Colonel Griffith looks uneasy, but he nods. “Do you know what the flyboys call it?”
“The Superfortress, sir.”
It’s the right answer. Colonel Griffith relaxes back into his chair. I feel a flash of pride. I’ve done my homework well.
“Did you ever wonder why the army’d design a plane big enough to fit a platoon of elephants?”
Lily answers first. “No, sir. But the army must have its reasons.”
Griffith actually smiles this time. “Good answer, Miss Lowenstein.” He pauses, takes a glance at a file on his desk, and frowns.
“Ever see one?”
“No, sir,” we reply.
There is an honest-to-God twinkle in the colonel’s eye when he asks, “Would you like to?”
“Sir, yes, sir!”
I break into a face-splitting grin before I can stop myself. I look at Lily, and she’s grinning, too, so I guess it’s okay.
With another nod, Colonel Griffith rises from behind his desk and leads us out to a hangar at the back of
the airfield. In those few moments, with the crisp blue Alabama sky above us and the comfortable sound of transport planes overhead, I feel as if I could float away on a cloud. Or worse, wake up and miss all the excitement.
The B-29 is the largest plane I’ve ever seen. It’s a mastodon compared to the little ATs and P-50s we’ve been flying. Daddy’s little Jenny would fit in the belly of this plane three times over. This is the real deal. Flying her will take skill, strength, and a little bit of luck. My fingers tingle just thinking about it.
Lily claps once in delight.
I can’t help but ask. “What kind of bombs are they carrying in this thing?”
At last, the wrong question. Griffith frowns at me. “None, as of yet. Damn thing’s harder than a mule train to fly.” He stops in the shadow of the starboard wing and turns to face us.
“Let’s get down to brass tacks, ladies. I’ve been reading your records. So have a few other folks up top. You’ve got three days to learn how to fly this thing.”
Lily and I blink at him. “And then what?”
The colonel glances up at the wing soaring over his head. He looks small compared to the big bird. And if he looks small, I know I look like next to nothing.
“And then,” he says, “we’ll see.”
For one whole day, Lily and I sit in a private office in the officers’ compound, poring over the specs of the plane. Nobody bothers us. Just a few flyboys who haven’t seen girls in a while “accidentally” knocking on the wrong door. The way we figure it, the B-29 must be experimental. It wouldn’t be the first time a WASP had flown something new or difficult. Planes like the PT-19 were considered too powerful until a WASP showed she could handle it. Lily and I are determined not to let the WASP down. We study every inch of that plane, and when our eyes get crossed and start seeing double, we have dinner with the colonel in his private dining room and get a ride back to the boardinghouse off base where women visitors have to sleep.

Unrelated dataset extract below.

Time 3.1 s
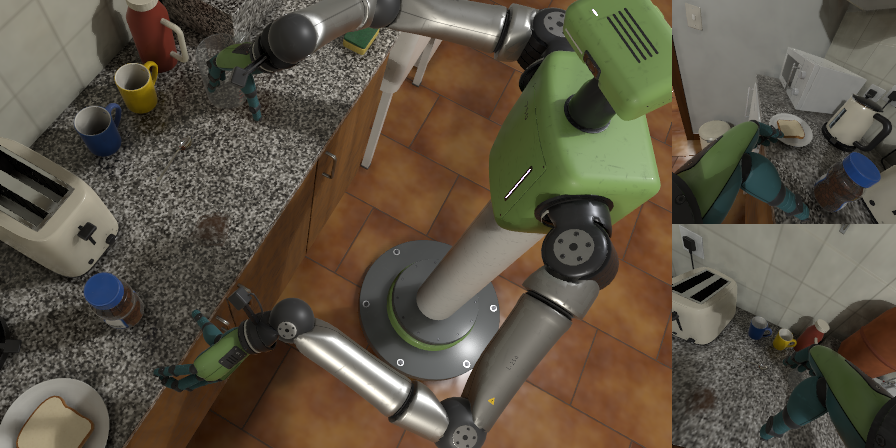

On the second day, Lily and I head back to the hangar to visit the B-29 in the flesh, so to say. With a work light in one hand and the manual in another, we explore every detail. It’s a big plane, like I’ve said. It takes all day. But by the end of it, we’re both pretty sure of ourselves, sitting in that giant cockpit. Colonel Griffith joins us to explain the next day’s procedures.